This softness of the food and the flavour produced by the fermentation due to moisture probably have something to say to the instinct to bore deeply at the time of egg-laying. What do the father and mother really want? Do they dig to ensure their own welfare? Do they go so low down in order to find an agreeable temperature and moisture when the fierce summer heat prevails? Not at all. Endowed with a robust constitution and loving the sun’s kisses as other insects do, they both inhabit, until the family is founded, a modest dwelling in a convenient position. Not even the inclemencies of winter drive them to seek a better shelter. [[95]]

At nesting-time it is another matter. They descend to a great depth underground. Why? Because their family, which is hatched about June, must find soft food awaiting it at a time when the heat of summer will bake the soil hard as a brick. The tiny sausage, if it lay at a depth of ten or twenty inches, would become hard as horn and uneatable; and the grub, incapable of biting into the tough ration, would perish. It is important therefore that the victuals should be cellared at a depth where the most violent heat of the sun cannot lead to desiccation.

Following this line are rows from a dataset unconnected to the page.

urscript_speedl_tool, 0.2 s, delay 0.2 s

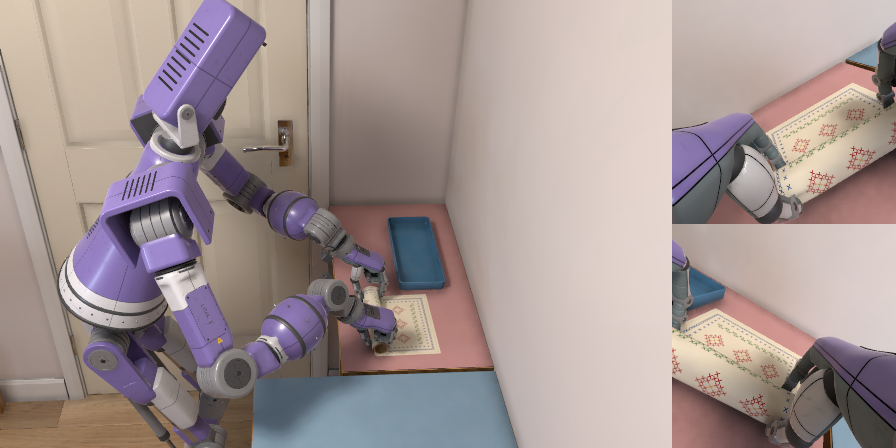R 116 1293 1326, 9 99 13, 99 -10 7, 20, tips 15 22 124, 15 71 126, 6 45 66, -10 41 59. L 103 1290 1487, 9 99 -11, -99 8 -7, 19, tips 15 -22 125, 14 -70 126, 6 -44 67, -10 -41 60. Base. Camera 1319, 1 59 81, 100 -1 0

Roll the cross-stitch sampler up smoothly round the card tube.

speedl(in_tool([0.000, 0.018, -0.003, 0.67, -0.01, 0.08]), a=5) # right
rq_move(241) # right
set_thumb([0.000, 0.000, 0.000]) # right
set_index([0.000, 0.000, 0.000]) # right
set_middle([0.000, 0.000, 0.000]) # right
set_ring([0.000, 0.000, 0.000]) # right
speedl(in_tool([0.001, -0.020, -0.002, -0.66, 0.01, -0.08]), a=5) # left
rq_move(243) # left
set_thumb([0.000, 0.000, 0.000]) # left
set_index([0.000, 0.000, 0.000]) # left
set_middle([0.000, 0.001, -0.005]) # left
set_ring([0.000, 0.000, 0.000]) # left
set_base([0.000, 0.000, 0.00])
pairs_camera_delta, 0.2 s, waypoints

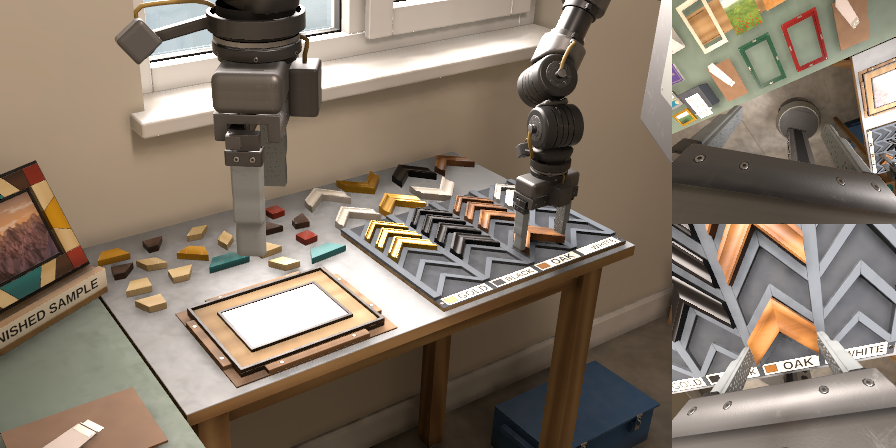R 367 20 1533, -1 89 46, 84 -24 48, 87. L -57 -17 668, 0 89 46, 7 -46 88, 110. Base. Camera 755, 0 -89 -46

Many other food-packers know the risks of excessive dryness. Each has his own method of warding off the danger. The Geotrupes makes his home under the voluminous heap dropped by the Mule, an excellent obstacle to speedy desiccation. Besides, he works in autumn, the season of frequent showers; moreover, he gives his product the shape of a big roly-poly, of which the middle part, the only part used, gives up its moisture very slowly. For these several reasons, he digs burrows of medium depth.